We Don't Need More Discipline
2 Minute Read
We don't need more discipline, we need fewer decisions.
The Story We Tell About Discipline
Discipline gets talked about like it is a personality trait. Either you have it, or you don't.
If you can drag yourself out of bed at 5am, train through bad weather, eat the right things, and never miss a session, then we say "that's discipline." And to be fair, that's true. But we assume that people doing those types of things are just built different. Stronger. Tougher. More committed than we are.
And the assumption most of us have, is that discipline is simply a matter of willpower. Basically, just try harder. Want it more.

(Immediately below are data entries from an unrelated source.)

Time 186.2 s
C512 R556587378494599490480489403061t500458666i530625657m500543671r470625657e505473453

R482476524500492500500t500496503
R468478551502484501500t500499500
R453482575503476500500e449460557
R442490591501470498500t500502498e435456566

Exert as much effort as you can on creating a militant, stringent routine that requires excel tracking, and buying the pro version of strava.
But that never works, at least not for very long.
Discipline Is a Design Problem
The athletes who look the most disciplined are not winning a willpower battle every day. They just have fewer decisions to make.
- They run at the same time every day
- Their nutrition is mostly the same week to week
- Their training plan is simple to understand and follow
- They go to bed at the same time
It's just rinse and repeat. You don't need to think about anything.
And from the outside, you'll look like a disciplined individual. But in reality, you're just on autopilot.
This matters because willpower is not a renewable resource. Every decision we make costs effort. Every single one. And by the end of the day, we have very little left. If we are relying on willpower to make all these decisions, everyday, into perpetuity, we are going to lose that fight more often than we win it. Not because we are weak. That strategy (or rather, lack of one) just doesn't work.
This sounds so simple. And that's because it is. It's so simple, it's often overlooked.
Why This Reframe Matters
If discipline is a trait, we are stuck with what we have. Some of us have it. Most of us do not.
If discipline is simply having to make fewer decisions (i.e. routine), it is something we can build. At any time, we can just say screw it. No more overcomplicating. I run at the same time, every day, and I follow a simple plan. Just doing that, will take us significantly further than most people will ever get. And it doesn't require being a stronger person. It requires being a better engineer of our own lives.
This also means that when we miss sessions, the idea is not "I need more discipline." That goes nowhere useful. The right question is "where in my setup is the friction." Something happened in your day that made it harder to get the job done. However small, find it. Remove it. And you'll be back on track. There is almost always a small fix to our routine, that is much cheaper and easier than trying to become a different person.
We don't win by being disciplined. We win by needing less of it.
Wrap It Up
Discipline is not a trait we are born with. It is a system we build.
The athletes who look unbreakable have made the right action easy and the wrong action inconvenient. They are not stronger. They just have a well-designed routine. Anyone can do this work. It does not take a different personality, just a different setup.
With this mindset, we build a routine we love and train consistently.